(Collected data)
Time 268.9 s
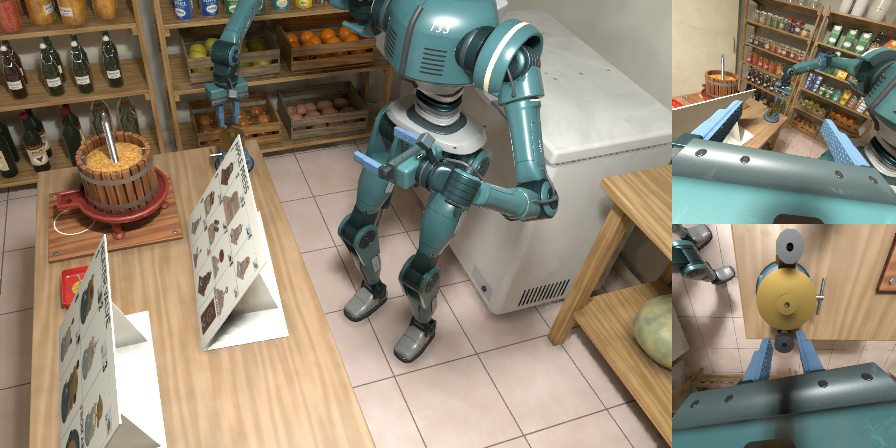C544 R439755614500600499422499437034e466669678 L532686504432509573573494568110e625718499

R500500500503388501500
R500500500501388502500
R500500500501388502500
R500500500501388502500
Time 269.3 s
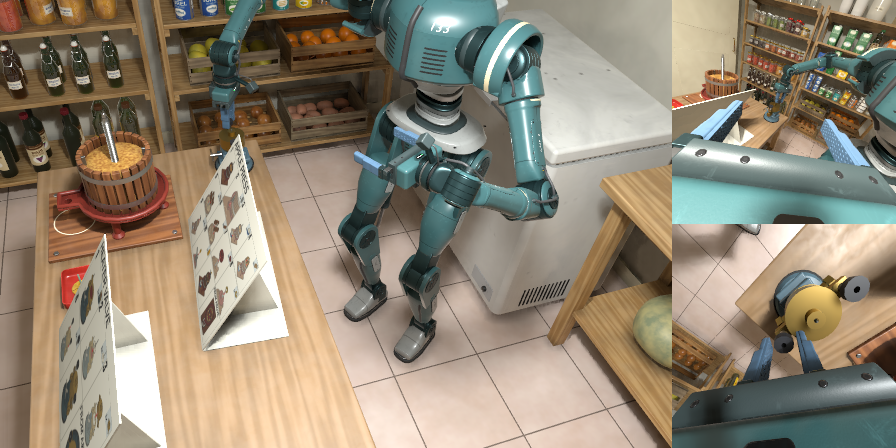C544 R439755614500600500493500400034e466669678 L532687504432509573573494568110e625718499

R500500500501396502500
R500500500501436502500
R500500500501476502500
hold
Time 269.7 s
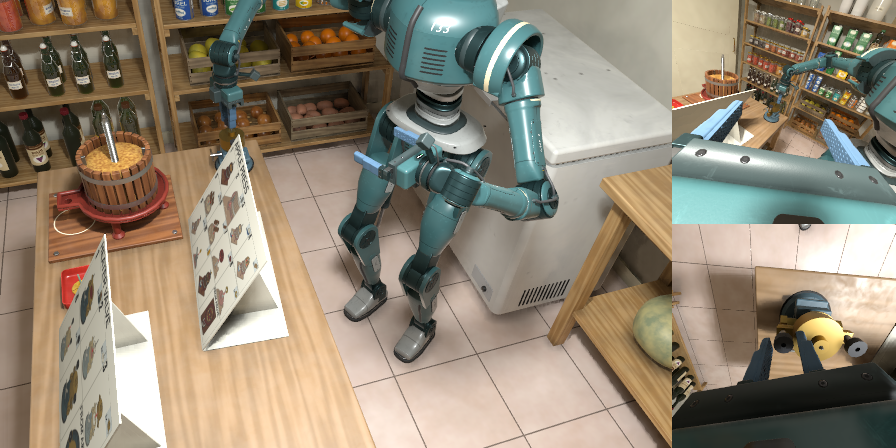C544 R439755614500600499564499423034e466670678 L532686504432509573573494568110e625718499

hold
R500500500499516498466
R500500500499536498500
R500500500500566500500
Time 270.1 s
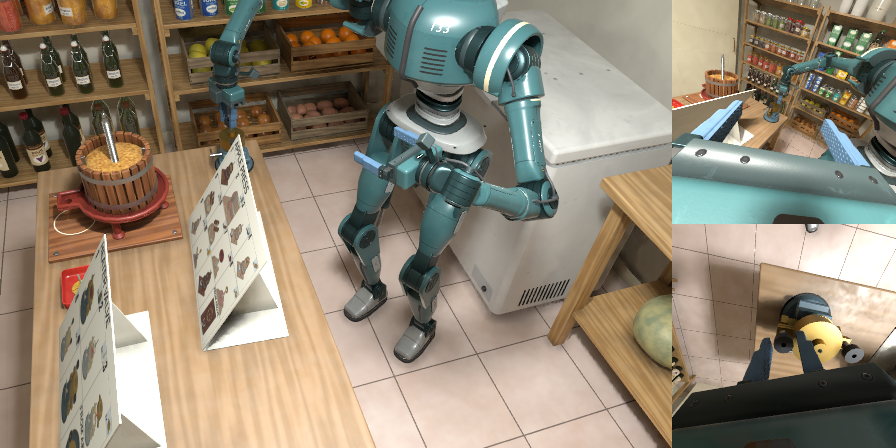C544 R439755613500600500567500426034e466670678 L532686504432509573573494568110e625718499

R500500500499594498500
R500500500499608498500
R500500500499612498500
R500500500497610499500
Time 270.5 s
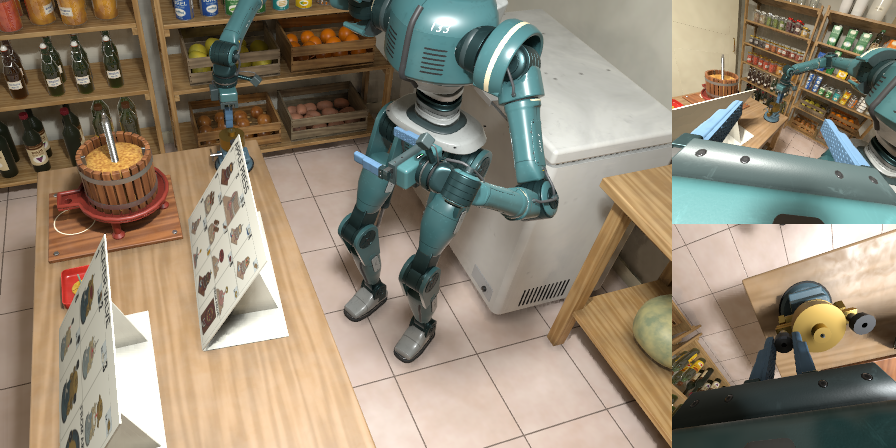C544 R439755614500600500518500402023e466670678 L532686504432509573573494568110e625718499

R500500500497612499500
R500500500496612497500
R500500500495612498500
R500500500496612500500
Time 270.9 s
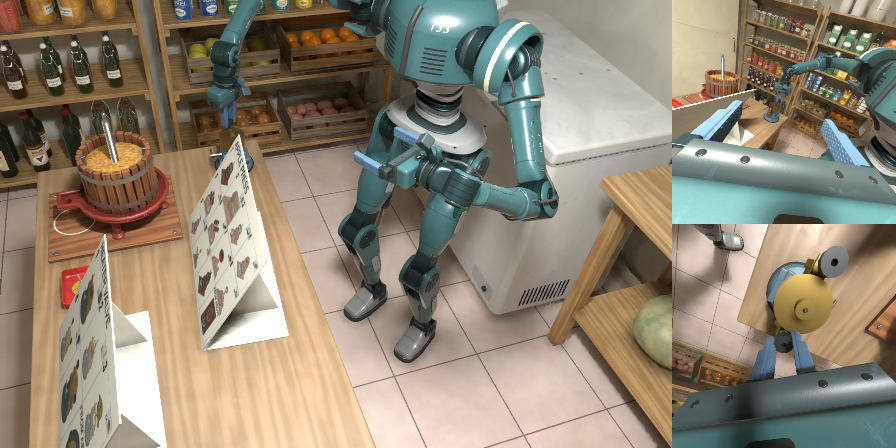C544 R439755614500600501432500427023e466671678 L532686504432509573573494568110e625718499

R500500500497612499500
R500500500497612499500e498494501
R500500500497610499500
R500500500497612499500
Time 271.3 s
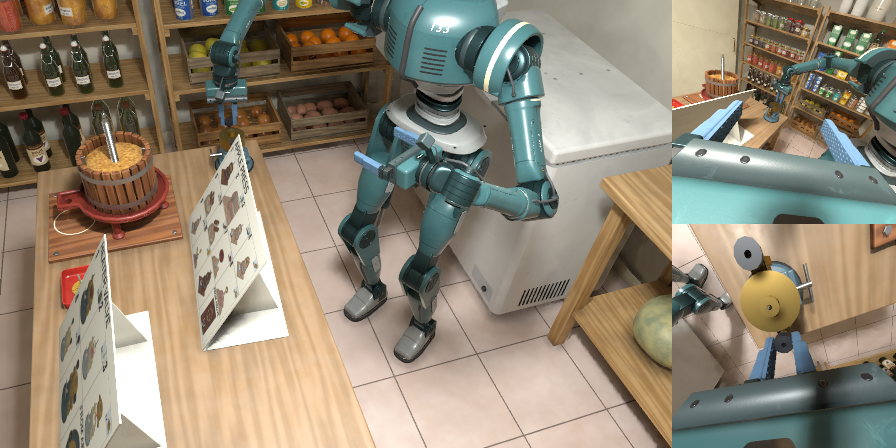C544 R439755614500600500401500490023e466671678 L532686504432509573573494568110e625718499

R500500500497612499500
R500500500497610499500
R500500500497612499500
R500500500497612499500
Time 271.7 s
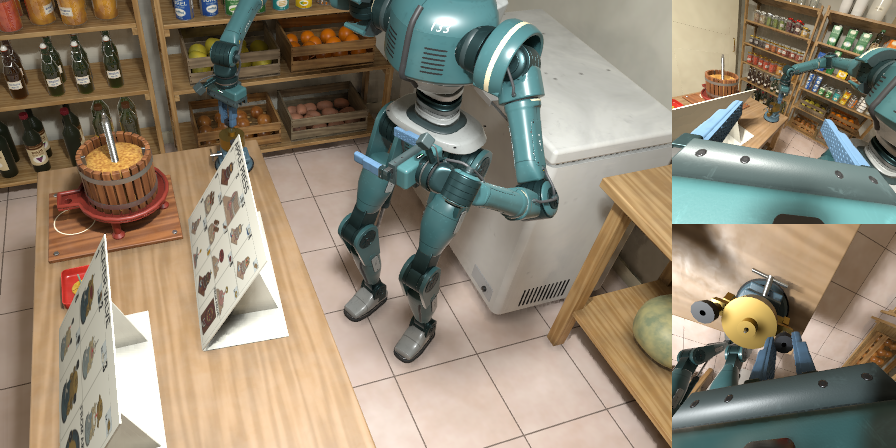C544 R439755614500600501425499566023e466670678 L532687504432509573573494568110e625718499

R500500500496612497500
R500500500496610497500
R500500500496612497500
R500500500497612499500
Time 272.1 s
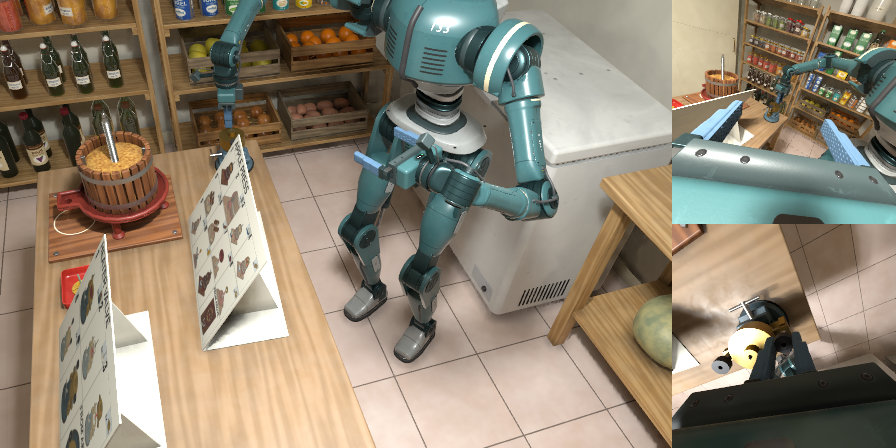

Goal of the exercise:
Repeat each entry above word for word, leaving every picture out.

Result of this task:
Time 268.9 s
C544 R439755614500600499422499437034e466669678 L532686504432509573573494568110e625718499

R500500500503388501500
R500500500501388502500
R500500500501388502500
R500500500501388502500
Time 269.3 s
C544 R439755614500600500493500400034e466669678 L532687504432509573573494568110e625718499

R500500500501396502500
R500500500501436502500
R500500500501476502500
hold
Time 269.7 s
C544 R439755614500600499564499423034e466670678 L532686504432509573573494568110e625718499

hold
R500500500499516498466
R500500500499536498500
R500500500500566500500
Time 270.1 s
C544 R439755613500600500567500426034e466670678 L532686504432509573573494568110e625718499

R500500500499594498500
R500500500499608498500
R500500500499612498500
R500500500497610499500
Time 270.5 s
C544 R439755614500600500518500402023e466670678 L532686504432509573573494568110e625718499

R500500500497612499500
R500500500496612497500
R500500500495612498500
R500500500496612500500
Time 270.9 s
C544 R439755614500600501432500427023e466671678 L532686504432509573573494568110e625718499

R500500500497612499500
R500500500497612499500e498494501
R500500500497610499500
R500500500497612499500
Time 271.3 s
C544 R439755614500600500401500490023e466671678 L532686504432509573573494568110e625718499

R500500500497612499500
R500500500497610499500
R500500500497612499500
R500500500497612499500
Time 271.7 s
C544 R439755614500600501425499566023e466670678 L532687504432509573573494568110e625718499

R500500500496612497500
R500500500496610497500
R500500500496612497500
R500500500497612499500
Time 272.1 s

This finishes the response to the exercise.